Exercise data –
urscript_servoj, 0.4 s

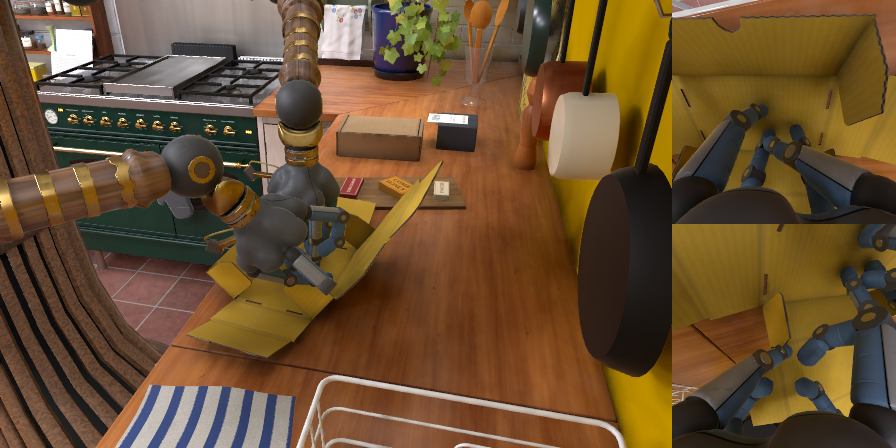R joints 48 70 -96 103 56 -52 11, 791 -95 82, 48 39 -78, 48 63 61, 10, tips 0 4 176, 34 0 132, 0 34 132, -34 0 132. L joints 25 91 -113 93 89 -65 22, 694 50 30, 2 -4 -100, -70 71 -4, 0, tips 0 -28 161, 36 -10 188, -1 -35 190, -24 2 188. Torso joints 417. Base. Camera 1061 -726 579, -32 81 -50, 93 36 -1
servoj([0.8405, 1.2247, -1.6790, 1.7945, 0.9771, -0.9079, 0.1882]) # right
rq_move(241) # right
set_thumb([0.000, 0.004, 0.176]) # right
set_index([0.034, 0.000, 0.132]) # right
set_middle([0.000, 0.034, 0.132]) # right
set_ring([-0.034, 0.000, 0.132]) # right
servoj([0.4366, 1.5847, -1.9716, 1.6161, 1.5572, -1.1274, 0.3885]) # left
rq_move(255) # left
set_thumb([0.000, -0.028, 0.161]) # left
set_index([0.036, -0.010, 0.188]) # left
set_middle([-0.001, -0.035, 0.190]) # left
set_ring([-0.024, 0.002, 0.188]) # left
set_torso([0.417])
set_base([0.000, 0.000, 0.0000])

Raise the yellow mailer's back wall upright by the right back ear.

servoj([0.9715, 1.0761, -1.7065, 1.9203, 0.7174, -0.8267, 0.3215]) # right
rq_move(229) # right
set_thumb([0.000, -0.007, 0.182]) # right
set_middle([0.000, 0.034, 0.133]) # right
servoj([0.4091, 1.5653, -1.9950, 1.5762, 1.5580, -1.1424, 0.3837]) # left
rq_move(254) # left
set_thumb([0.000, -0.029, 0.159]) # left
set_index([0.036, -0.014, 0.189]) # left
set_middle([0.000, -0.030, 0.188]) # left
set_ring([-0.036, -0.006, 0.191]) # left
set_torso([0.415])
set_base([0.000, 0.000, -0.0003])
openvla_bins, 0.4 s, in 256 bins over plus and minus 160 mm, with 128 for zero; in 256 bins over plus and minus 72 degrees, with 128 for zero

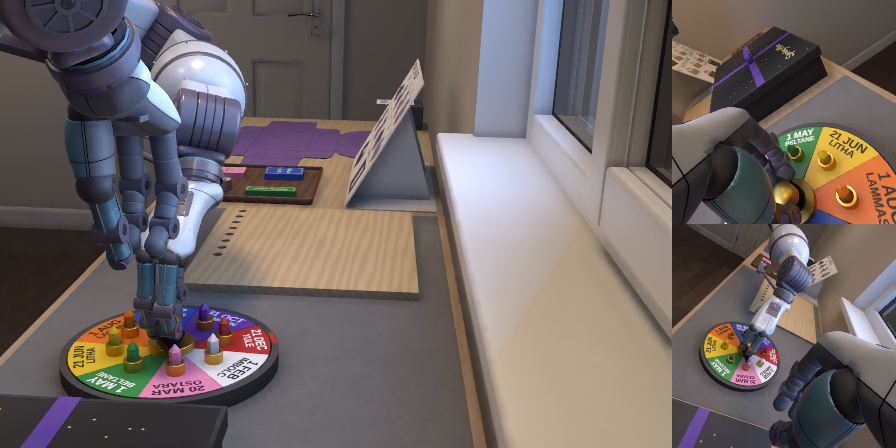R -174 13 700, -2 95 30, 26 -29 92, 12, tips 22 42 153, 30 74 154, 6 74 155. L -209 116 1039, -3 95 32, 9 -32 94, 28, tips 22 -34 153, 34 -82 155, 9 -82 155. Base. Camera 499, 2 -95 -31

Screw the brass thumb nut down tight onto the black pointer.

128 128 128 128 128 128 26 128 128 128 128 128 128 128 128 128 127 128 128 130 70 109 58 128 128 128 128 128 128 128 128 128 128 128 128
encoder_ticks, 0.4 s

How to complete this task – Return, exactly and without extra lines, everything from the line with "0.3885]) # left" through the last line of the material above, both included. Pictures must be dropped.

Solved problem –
servoj([0.4366, 1.5847, -1.9716, 1.6161, 1.5572, -1.1274, 0.3885]) # left
rq_move(255) # left
set_thumb([0.000, -0.028, 0.161]) # left
set_index([0.036, -0.010, 0.188]) # left
set_middle([-0.001, -0.035, 0.190]) # left
set_ring([-0.024, 0.002, 0.188]) # left
set_torso([0.417])
set_base([0.000, 0.000, 0.0000])

Raise the yellow mailer's back wall upright by the right back ear.

servoj([0.9715, 1.0761, -1.7065, 1.9203, 0.7174, -0.8267, 0.3215]) # right
rq_move(229) # right
set_thumb([0.000, -0.007, 0.182]) # right
set_middle([0.000, 0.034, 0.133]) # right
servoj([0.4091, 1.5653, -1.9950, 1.5762, 1.5580, -1.1424, 0.3837]) # left
rq_move(254) # left
set_thumb([0.000, -0.029, 0.159]) # left
set_index([0.036, -0.014, 0.189]) # left
set_middle([0.000, -0.030, 0.188]) # left
set_ring([-0.036, -0.006, 0.191]) # left
set_torso([0.415])
set_base([0.000, 0.000, -0.0003])
openvla_bins, 0.4 s, in 256 bins over plus and minus 160 mm, with 128 for zero; in 256 bins over plus and minus 72 degrees, with 128 for zero

R -174 13 700, -2 95 30, 26 -29 92, 12, tips 22 42 153, 30 74 154, 6 74 155. L -209 116 1039, -3 95 32, 9 -32 94, 28, tips 22 -34 153, 34 -82 155, 9 -82 155. Base. Camera 499, 2 -95 -31

Screw the brass thumb nut down tight onto the black pointer.

128 128 128 128 128 128 26 128 128 128 128 128 128 128 128 128 127 128 128 130 70 109 58 128 128 128 128 128 128 128 128 128 128 128 128
encoder_ticks, 0.4 s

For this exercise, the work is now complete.